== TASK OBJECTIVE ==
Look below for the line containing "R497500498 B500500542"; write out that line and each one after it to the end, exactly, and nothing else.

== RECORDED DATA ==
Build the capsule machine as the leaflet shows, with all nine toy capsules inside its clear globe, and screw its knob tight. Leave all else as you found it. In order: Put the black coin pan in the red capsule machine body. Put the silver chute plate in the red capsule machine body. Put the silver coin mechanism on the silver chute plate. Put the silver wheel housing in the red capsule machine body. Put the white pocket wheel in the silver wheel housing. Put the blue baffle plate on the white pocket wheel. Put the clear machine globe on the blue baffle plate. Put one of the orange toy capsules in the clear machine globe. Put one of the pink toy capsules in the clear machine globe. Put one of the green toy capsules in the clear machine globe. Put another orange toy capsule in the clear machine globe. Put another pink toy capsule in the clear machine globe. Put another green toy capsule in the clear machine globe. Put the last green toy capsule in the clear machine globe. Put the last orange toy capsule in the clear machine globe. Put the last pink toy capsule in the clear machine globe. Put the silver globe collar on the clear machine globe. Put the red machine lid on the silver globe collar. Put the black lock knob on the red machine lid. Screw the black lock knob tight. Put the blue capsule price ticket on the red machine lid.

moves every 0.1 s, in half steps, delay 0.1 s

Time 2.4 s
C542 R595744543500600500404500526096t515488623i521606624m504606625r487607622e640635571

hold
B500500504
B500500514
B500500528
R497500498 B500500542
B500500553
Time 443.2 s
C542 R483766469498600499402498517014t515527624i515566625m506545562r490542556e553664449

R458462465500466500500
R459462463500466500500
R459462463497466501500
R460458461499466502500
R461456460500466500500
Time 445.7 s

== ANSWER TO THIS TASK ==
R497500498 B500500542
B500500553
Time 443.2 s
C542 R483766469498600499402498517014t515527624i515566625m506545562r490542556e553664449

R458462465500466500500
R459462463500466500500
R459462463497466501500
R460458461499466502500
R461456460500466500500
Time 445.7 s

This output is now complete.